Use trainer.predict to run inference

snap-stanford · Nov 29, 2022 · 5e5d0d7 · 5e5d0d7
1 parent a842429
commit 5e5d0d7
Showing 1 changed file with 35 additions and 7 deletions.
diff --git a/examples/lsc/mag240m/gnn.py b/examples/lsc/mag240m/gnn.py
@@ -31,6 +31,8 @@
 from typing import Dict, Tuple
 from torch_geometric.data import Batch
 from torch_geometric.data import LightningNodeData
+import pathlib
+from torch.profiler import ProfilerActivity, profile
 
 device = torch.device('cuda' if torch.cuda.is_available() else 'cpu')
 
@@ -69,7 +71,6 @@ def __init__(self, model: str, in_channels: int, out_channels: int,
         self.conv1 = SAGEConv(in_channels, hidden_channels)

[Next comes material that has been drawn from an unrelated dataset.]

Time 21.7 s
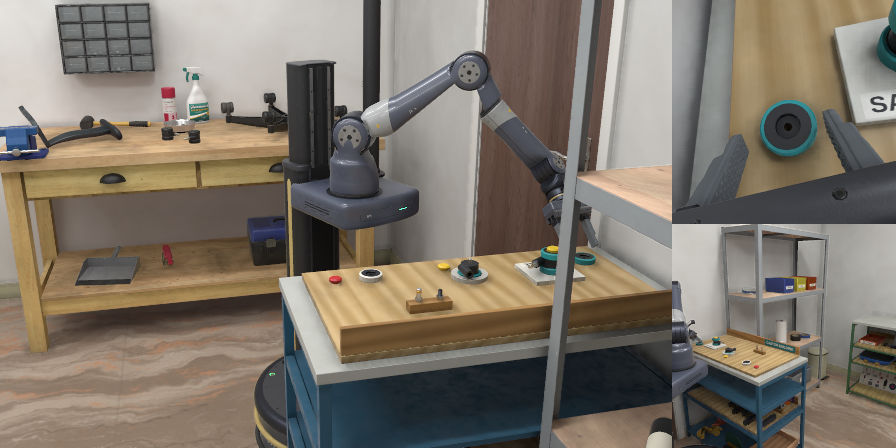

         self.conv2 = SAGEConv(hidden_channels, hidden_channels)
         self.lin = Linear(hidden_channels, out_channels)
-        # self.relu = ReLU(inplace=True)
 
     def forward(self, x: Tensor, edge_index: Adj) -> Tensor:
         x = x.to(torch.float)
@@ -104,31 +105,45 @@ def common_step(self, batch: Batch) -> Tuple[Tensor, Tensor]:
         y = batch['paper'].y[:batch_size].to(torch.long)
         return y_hat, y
 
-    def training_step(self, batch: Batch, batch_idx: int) -> Tensor:
+    def training_step(self, batch: Batch) -> Tensor:
         y_hat, y = self.common_step(batch)
         train_loss = F.cross_entropy(y_hat, y)
         self.train_acc(y_hat.softmax(dim=-1), y)
         self.log('train_acc', self.train_acc, prog_bar=True, on_step=False,
                  on_epoch=True)
         return train_loss
 
-    def validation_step(self, batch: Batch, batch_idx: int):
+    def validation_step(self, batch: Batch):
         y_hat, y = self.common_step(batch)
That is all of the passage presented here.